Bernardin et al. (2015) extended this work to a field study of Fortune 500 retail managers (N = 125), finding that leniency was stable across different rating situations — the same raters tended to be lenient regardless of whether they were rating subordinates, peers, or managers. Performance management competence independently predicted rating accuracy, and the most lenient raters were consistently more agreeable, less assertive, and less competent at performance management.

Randall and Sharples (2010) demonstrated that conflict avoidance is a key motivator of leniency. In their experimental study (n = 230), three independent factors predicted inflated ratings of poor performance: high rater Agreeableness, inflated self-ratings from the ratee, and the prospect of future collaboration with the person being rated.

Common Misconceptions

People often assume leniency is a deliberate choice — that raters consciously decide to inflate scores. The research suggests otherwise. Leniency is largely driven by unconscious social motivations: the desire to avoid conflict, the discomfort of delivering negative feedback, and the wish to maintain positive relationships (Randall & Sharples, 2010). This is precisely why it is so difficult to eliminate through instructions alone. Telling raters to "be honest" does not address the underlying psychological pressures that produce inflation.

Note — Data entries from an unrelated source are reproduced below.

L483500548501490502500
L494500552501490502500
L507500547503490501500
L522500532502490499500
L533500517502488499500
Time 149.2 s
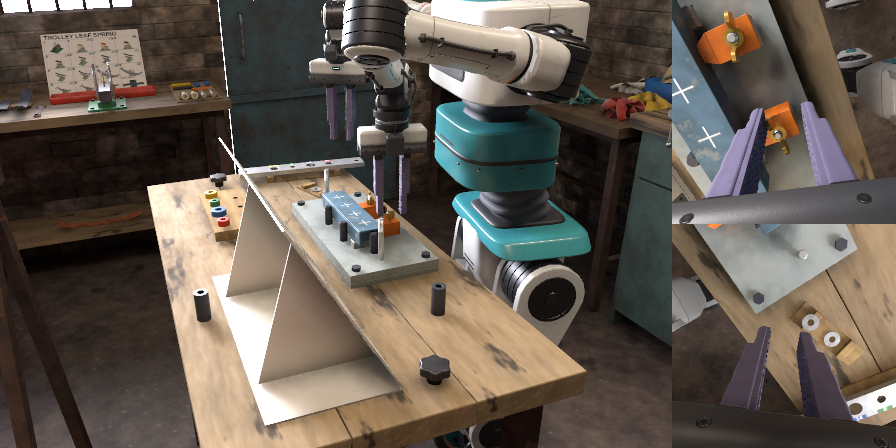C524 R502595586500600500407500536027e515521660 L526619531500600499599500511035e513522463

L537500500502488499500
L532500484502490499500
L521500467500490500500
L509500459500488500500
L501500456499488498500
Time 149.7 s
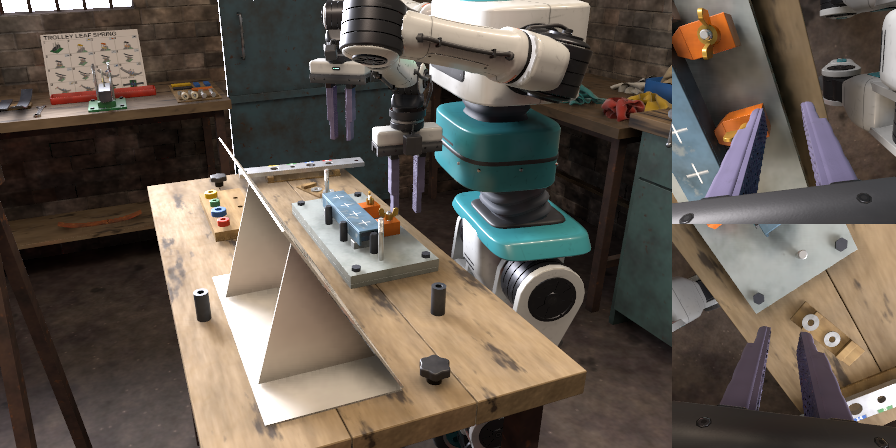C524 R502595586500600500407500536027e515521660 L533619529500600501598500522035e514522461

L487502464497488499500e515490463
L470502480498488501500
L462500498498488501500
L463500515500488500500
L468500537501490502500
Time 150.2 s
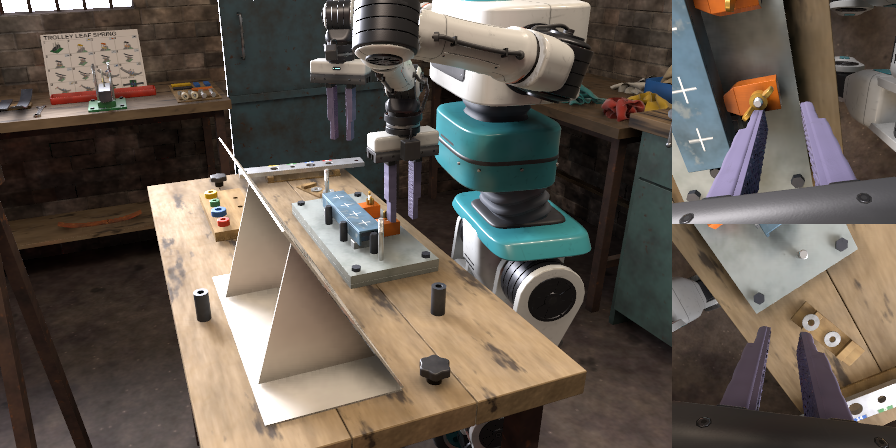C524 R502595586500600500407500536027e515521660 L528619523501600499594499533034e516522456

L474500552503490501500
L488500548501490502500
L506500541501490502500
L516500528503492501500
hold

How This Connects to Better Hiring

Leniency bias explains why unstructured references and open-ended letters of recommendation produce ratings that are overwhelmingly positive and virtually indistinguishable across candidates. The solution is structural: behaviorally anchored questions, consistent rating scales, and formats that require raters to make specific comparisons rather than global judgments. Structure does not eliminate leniency entirely, but it reduces its impact by channeling raters toward more precise, differentiated assessments.